Вот только я не вижу её утешения и демонстрации привлекательной стороны не вижу!.. Или я не права и не способна это разглядеть?
Грустно мою посуду после завтрака, жду, когда Танюшка и Алёнка соберутся, и мы поедем к бабушке. Алёнка на два года старше Оленьки, думаю девчонки найдут общий язык, дав возможность взрослым устроить свои посиделки.
— Вика, я собралась, — вбегает на кухню Алёнка, волоча за собой увесистый рюкзачок, — теперь маму подождём. Она ещё та копуша, — возмущается девчонка.
— Прямо уж и копуша, пошли одеваться, — Татьяна внимательно смотрит на меня, словно оценивает мои силы. — Едем на моей машине. Тебе за руль, Викуш, нельзя, — выдаёт подруга.
Мысленно соглашаюсь с Татьяной, но внутренний червячок сомнения поселяется во мне. Сомнение укореняется, когда слышу, как Татьяна разговаривает со свекровью, обещая позванивать каждый день и держать её в курсе. Но мне почему-то всё равно…
Всю дорогу меня мутит, еле доезжаю до бабушки.
Бабуля с Оленькой безумно рады нашему приезду. Бабуля давно не видела Татьяну и счастлива, что мы нашли время приехать в гости вместе.

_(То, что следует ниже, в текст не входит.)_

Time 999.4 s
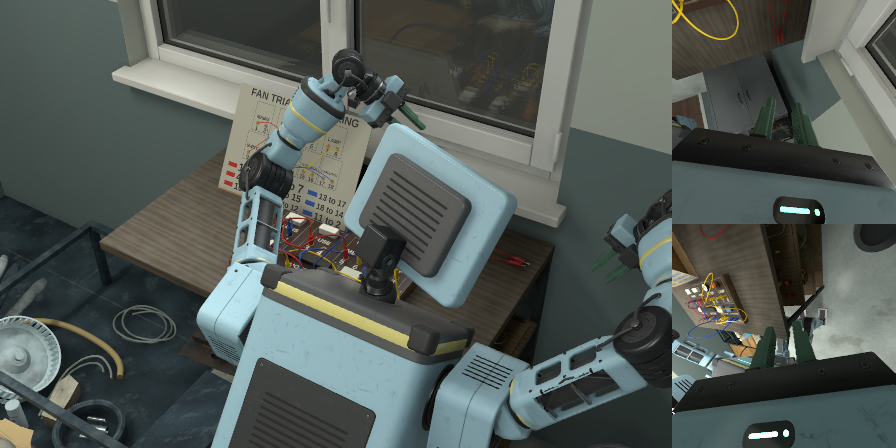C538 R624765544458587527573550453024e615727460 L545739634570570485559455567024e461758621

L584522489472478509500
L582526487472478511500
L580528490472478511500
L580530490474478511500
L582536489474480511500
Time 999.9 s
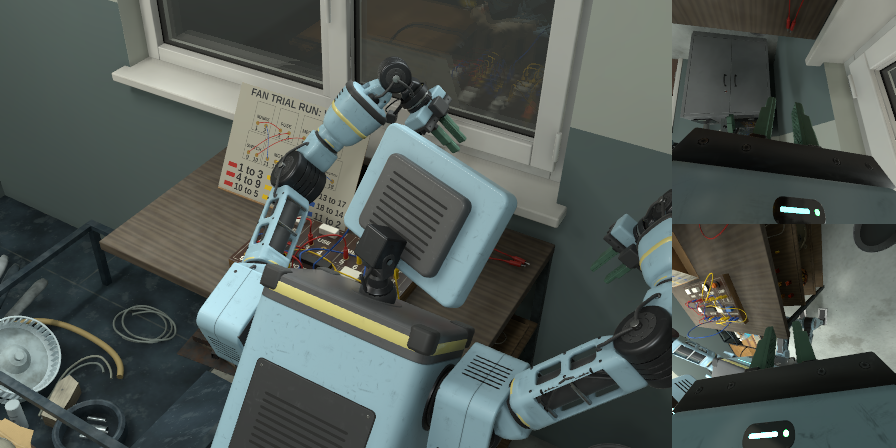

Бабушка нас кормит вкусным обедом. Кислые щи, мои любимые. Обожаю их… Да ещё картошка, тушеная с мясом… Так вкусно даже не помню, когда ела…
Девчонки быстро находят общий язык и убегают в детскую, хотя Оленька успевает рассказать мне все новости. К ним в гости приезжала Даша с Элей, бабушка вяжет Элен платье, а ещё Эля подарила посудку для куклы. Обещаю сестрёнке найти время перед сном и посекретничать ещё.